The Basics of Wills in Florida

“In this world nothing can be said to be certain, except death and taxes.”-Benjamin Franklin

This old, trite adage most commonly attributed to Mr. Franklin is perhaps more relevant to the practice of probate law than to any other profession (except, of course, accounting). Many times, potential clients approach attorneys with questions about creating a valid will in preparation for the inevitable. Other times, the loved ones of a deceased family member don't find out that a will is invalid until it is too late for the Deceased to make changes.
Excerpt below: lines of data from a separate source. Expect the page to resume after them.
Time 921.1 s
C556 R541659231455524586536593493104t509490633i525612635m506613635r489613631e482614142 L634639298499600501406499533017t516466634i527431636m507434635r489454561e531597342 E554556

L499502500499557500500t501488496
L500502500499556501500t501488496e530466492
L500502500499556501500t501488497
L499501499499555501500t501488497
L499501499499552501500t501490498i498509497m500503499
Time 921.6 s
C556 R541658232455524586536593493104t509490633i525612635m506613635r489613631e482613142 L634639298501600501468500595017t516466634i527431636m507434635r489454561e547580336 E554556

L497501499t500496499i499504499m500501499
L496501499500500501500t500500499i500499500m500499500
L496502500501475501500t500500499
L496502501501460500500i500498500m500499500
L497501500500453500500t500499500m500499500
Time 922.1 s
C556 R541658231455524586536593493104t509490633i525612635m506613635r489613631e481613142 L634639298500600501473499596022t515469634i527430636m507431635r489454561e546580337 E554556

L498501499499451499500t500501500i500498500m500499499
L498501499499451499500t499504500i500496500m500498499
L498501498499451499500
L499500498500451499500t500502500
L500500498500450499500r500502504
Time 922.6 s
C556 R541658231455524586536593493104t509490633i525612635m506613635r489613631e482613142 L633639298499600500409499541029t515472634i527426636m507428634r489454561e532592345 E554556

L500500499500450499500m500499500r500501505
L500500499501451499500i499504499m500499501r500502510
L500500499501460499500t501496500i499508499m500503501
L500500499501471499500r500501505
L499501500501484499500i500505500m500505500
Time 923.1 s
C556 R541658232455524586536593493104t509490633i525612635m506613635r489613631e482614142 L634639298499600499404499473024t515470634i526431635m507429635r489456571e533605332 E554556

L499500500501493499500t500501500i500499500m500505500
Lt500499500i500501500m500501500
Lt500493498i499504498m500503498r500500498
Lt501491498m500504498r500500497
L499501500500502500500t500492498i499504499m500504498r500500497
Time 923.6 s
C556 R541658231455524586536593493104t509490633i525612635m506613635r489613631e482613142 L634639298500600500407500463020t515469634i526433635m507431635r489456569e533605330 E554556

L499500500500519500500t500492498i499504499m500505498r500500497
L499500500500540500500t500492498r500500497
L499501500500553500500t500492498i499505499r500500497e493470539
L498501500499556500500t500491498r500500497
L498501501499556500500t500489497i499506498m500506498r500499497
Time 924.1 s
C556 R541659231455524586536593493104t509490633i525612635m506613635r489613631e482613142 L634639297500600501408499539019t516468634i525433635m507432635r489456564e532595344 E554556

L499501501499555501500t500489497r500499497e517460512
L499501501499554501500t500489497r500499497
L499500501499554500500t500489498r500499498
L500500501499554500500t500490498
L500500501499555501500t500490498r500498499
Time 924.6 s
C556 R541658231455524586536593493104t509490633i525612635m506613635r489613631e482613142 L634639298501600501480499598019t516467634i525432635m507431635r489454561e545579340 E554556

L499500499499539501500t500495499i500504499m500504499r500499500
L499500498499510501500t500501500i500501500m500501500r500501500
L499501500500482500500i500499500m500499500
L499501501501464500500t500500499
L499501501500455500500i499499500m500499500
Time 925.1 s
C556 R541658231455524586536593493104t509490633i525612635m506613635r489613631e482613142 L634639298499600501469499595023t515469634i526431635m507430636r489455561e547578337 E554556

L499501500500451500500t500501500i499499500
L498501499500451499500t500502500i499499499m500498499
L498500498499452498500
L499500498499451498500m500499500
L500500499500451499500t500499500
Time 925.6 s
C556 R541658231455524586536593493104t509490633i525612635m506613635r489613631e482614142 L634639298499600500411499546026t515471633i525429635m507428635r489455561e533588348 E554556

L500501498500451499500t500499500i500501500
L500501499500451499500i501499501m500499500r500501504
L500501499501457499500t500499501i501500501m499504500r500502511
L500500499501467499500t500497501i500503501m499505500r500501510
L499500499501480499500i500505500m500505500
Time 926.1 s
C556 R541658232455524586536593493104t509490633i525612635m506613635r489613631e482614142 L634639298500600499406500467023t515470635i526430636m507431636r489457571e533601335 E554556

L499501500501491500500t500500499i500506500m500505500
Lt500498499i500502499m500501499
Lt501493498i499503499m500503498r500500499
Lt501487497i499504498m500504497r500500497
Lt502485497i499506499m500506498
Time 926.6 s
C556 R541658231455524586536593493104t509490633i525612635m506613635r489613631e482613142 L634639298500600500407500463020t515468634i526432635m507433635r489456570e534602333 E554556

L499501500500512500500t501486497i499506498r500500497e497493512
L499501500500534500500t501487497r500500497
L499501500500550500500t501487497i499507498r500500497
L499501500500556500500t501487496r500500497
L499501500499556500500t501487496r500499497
If you are considering having a will drafted, then it is important to be aware of the basic requirements which render a will valid. Florida Statute §732.501 states that “any person who is of sound mind and who is either 18 or more years of age or an emancipated minor may make a will.” This requirement is rather straightforward—as long as you are over the age of 18 (providing that you’re not an emancipated minor) and you are legally competent, you may draft a will. However, what is more important in Florida for a will to be valid are the execution formalities. In other words, the will must be executed according to Florida law or even the most basic provisions will not be enforceable.

According to Florida law, every will in the State of Florida must be signed by either the testator (the person for whom the will was drafted) at the end of the will, or by another person in the testator’s presence and at his or her direction. The will must be signed in the presence of at least two witnesses, who must then sign the will in the presence of the testator and in the presence of each other.

Florida law also states that a will may be made “self-proved” at the time of its execution or at a later date by the acknowledgement of the testator and the affidavits of the witnesses listed on the will. Both of these statements must be made before an officer authorized to administer oaths, such as a notary public. If a will is not made self-proved at the time of execution, additional requirements (such as providing the testimony of one of the witnesses present at the execution of the will) will be necessary before the will may be admitted to probate.

These regulations provide just one example of the complexities with wills and probate in Florida. If you need to have a will drafted, it is important that you seek the counsel of an attorney rather than attempting to do it yourself to avoid costly errors that may invalidate your will. Spare your loved ones the troubles of dealing with an invalid will—hire a lawyer before the worst-case scenario becomes a reality.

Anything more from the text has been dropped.